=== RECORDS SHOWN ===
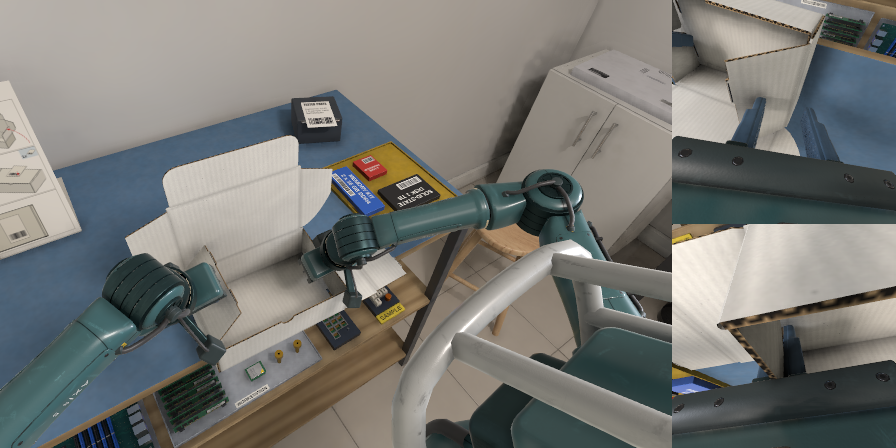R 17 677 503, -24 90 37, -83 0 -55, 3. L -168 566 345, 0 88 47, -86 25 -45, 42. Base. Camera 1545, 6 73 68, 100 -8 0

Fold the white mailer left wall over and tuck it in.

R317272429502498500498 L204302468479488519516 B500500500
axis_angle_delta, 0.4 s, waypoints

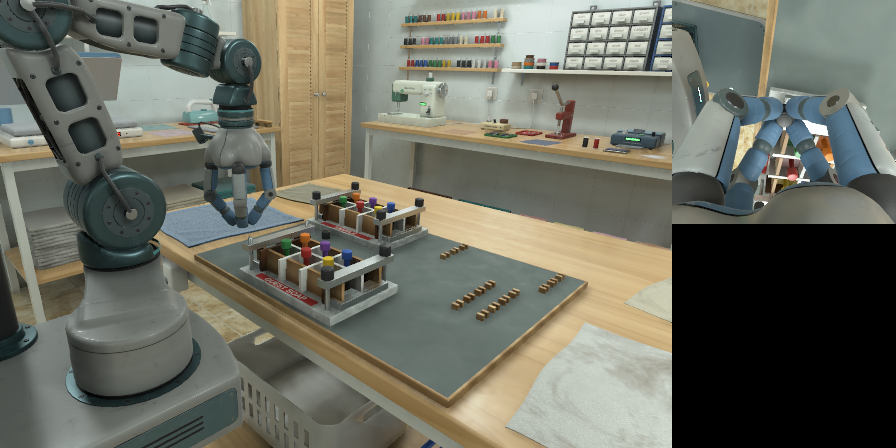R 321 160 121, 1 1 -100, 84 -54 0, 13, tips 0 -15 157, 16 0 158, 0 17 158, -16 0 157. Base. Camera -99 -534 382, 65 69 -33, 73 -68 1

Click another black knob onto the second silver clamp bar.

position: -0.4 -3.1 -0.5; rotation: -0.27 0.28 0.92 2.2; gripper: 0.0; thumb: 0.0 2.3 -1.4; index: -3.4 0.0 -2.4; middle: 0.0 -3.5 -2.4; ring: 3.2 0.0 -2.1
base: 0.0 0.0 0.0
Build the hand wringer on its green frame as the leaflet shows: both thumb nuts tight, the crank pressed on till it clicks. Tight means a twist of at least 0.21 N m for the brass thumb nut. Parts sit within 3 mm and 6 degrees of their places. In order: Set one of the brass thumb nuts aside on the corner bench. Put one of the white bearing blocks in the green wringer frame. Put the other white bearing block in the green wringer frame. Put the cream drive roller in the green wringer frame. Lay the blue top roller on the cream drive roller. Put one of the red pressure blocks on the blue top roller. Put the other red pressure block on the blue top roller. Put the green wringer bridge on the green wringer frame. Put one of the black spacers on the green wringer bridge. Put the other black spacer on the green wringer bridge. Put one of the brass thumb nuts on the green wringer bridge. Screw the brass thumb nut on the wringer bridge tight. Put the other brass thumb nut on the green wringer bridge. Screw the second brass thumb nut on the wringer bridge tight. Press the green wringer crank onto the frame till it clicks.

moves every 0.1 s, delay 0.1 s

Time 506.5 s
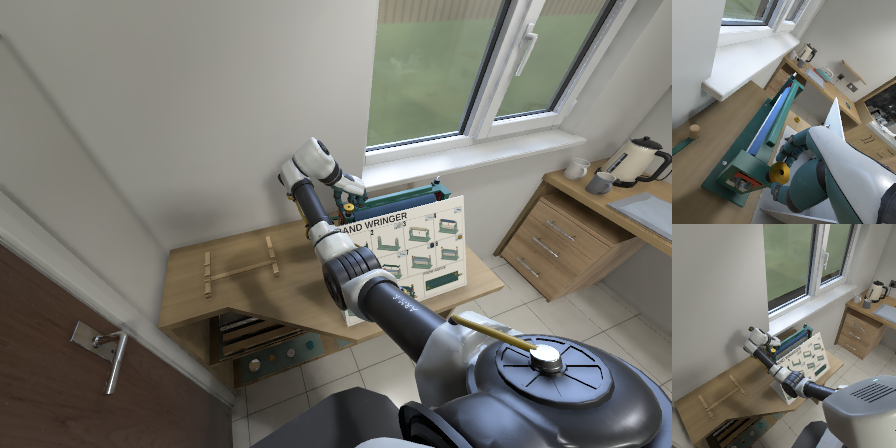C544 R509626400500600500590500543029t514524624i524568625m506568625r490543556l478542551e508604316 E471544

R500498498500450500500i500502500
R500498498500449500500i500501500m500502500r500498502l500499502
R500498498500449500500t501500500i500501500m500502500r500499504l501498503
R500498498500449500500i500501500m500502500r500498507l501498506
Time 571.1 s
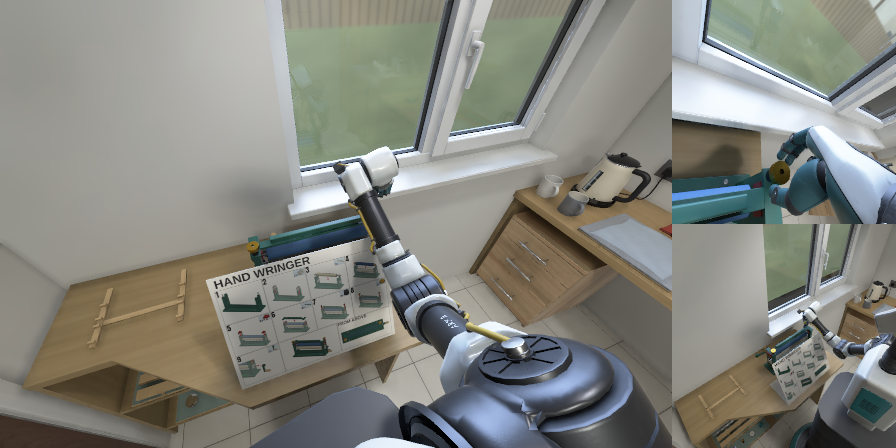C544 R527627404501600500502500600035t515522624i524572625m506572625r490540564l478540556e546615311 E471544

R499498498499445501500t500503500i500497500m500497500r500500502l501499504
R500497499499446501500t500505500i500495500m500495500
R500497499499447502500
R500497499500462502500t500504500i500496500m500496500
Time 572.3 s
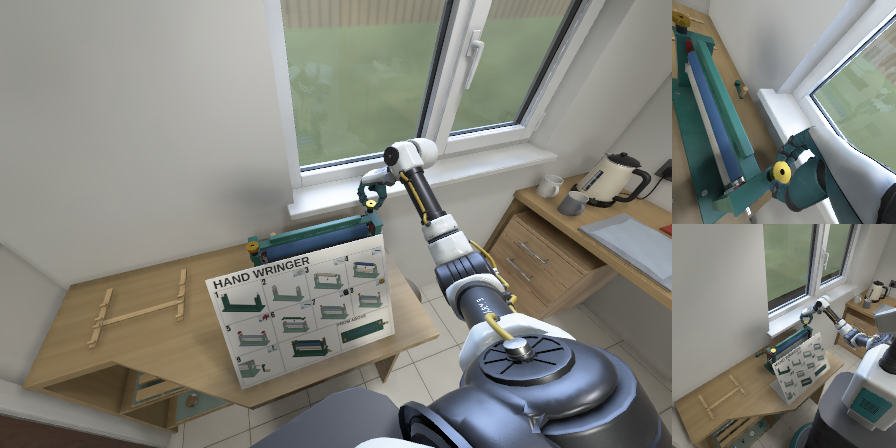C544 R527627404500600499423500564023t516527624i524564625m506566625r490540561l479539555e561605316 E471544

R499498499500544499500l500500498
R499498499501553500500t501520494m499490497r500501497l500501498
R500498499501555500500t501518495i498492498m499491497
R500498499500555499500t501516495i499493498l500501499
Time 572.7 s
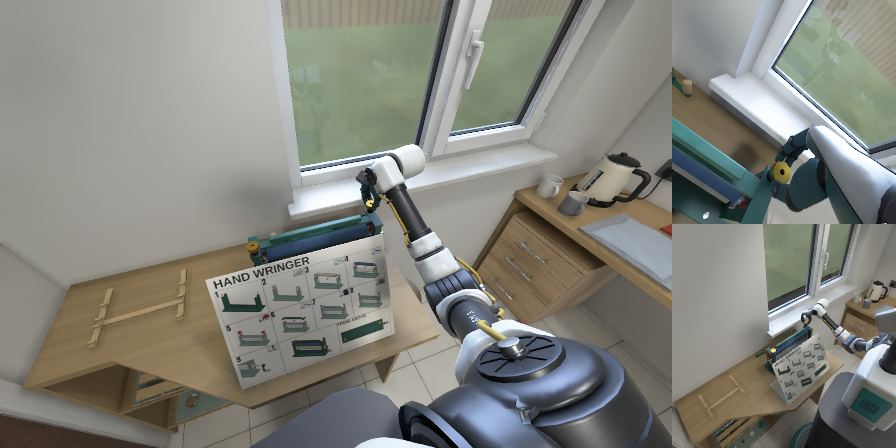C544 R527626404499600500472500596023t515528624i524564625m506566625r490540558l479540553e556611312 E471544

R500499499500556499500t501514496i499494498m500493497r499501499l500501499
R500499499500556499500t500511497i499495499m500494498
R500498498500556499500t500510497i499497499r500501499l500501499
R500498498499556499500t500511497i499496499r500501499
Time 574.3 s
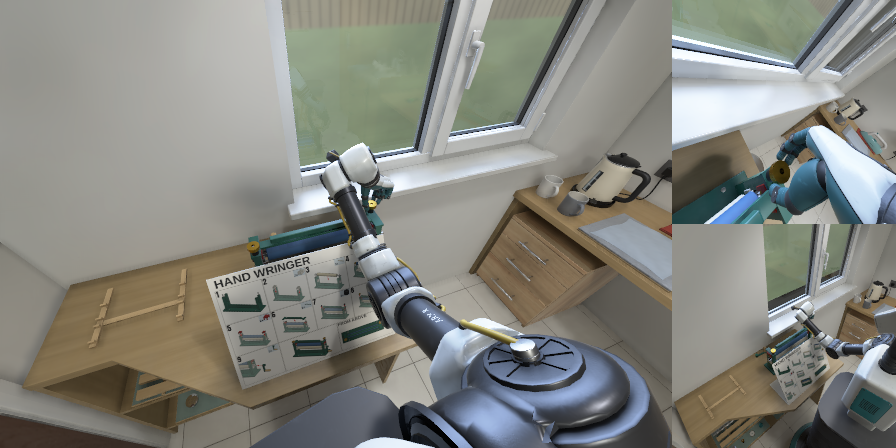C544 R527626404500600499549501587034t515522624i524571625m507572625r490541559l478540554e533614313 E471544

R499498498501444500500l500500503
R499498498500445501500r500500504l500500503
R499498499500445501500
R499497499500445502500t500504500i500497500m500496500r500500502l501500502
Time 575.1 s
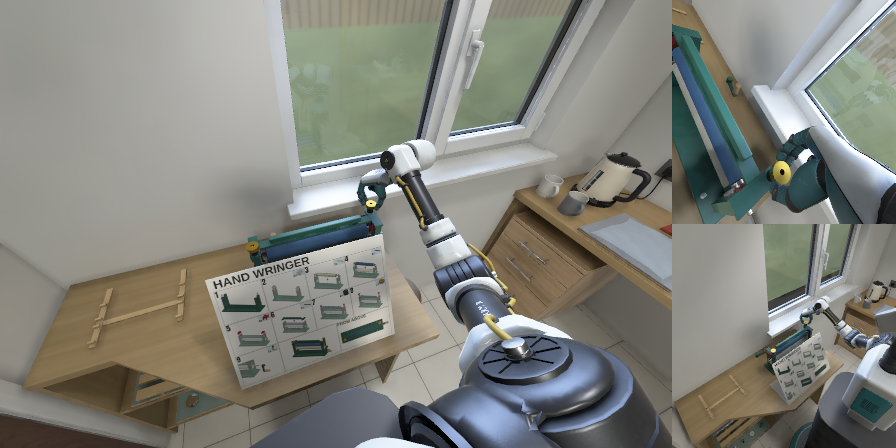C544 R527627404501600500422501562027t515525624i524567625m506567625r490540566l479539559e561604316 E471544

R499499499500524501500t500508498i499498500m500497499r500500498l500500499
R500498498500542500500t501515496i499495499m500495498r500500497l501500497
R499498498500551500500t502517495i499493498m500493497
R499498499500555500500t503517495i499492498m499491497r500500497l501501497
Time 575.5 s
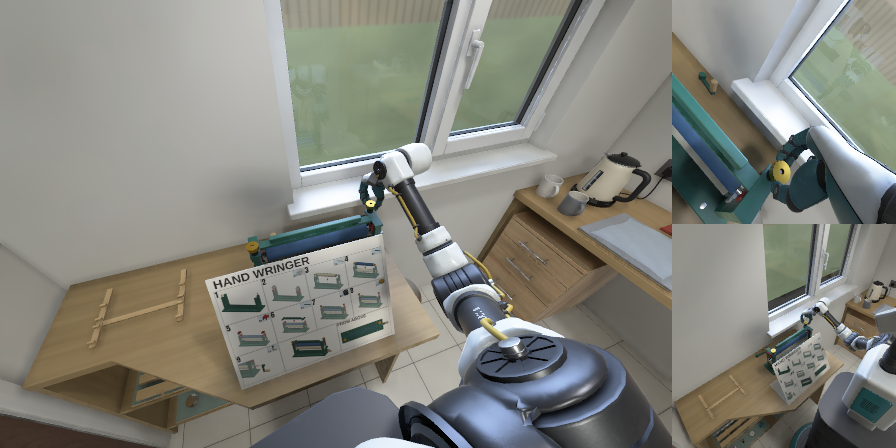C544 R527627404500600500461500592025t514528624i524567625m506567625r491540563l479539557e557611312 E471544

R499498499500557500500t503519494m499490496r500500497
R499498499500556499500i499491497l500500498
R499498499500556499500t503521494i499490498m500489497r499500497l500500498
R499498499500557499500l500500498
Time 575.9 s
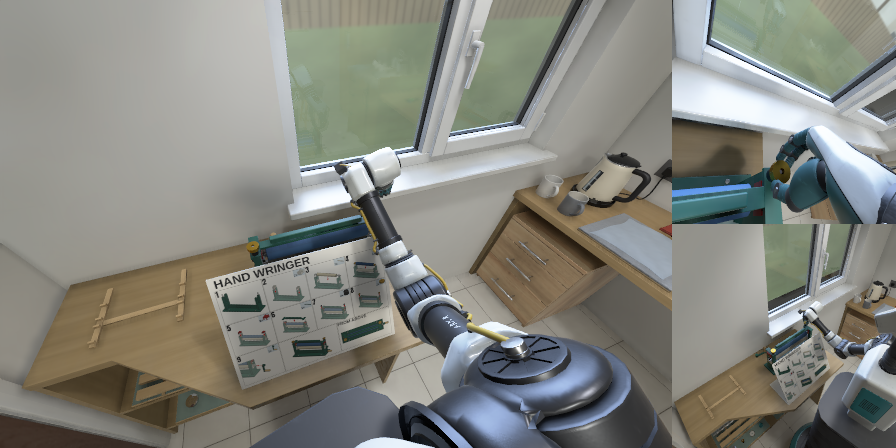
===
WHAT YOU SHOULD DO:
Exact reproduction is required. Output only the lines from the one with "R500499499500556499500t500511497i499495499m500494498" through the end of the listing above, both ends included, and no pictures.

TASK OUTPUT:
R500499499500556499500t500511497i499495499m500494498
R500498498500556499500t500510497i499497499r500501499l500501499
R500498498499556499500t500511497i499496499r500501499
Time 574.3 s
C544 R527626404500600499549501587034t515522624i524571625m507572625r490541559l478540554e533614313 E471544

R499498498501444500500l500500503
R499498498500445501500r500500504l500500503
R499498499500445501500
R499497499500445502500t500504500i500497500m500496500r500500502l501500502
Time 575.1 s
C544 R527627404501600500422501562027t515525624i524567625m506567625r490540566l479539559e561604316 E471544

R499499499500524501500t500508498i499498500m500497499r500500498l500500499
R500498498500542500500t501515496i499495499m500495498r500500497l501500497
R499498498500551500500t502517495i499493498m500493497
R499498499500555500500t503517495i499492498m499491497r500500497l501501497
Time 575.5 s
C544 R527627404500600500461500592025t514528624i524567625m506567625r491540563l479539557e557611312 E471544

R499498499500557500500t503519494m499490496r500500497
R499498499500556499500i499491497l500500498
R499498499500556499500t503521494i499490498m500489497r499500497l500500498
R499498499500557499500l500500498
Time 575.9 s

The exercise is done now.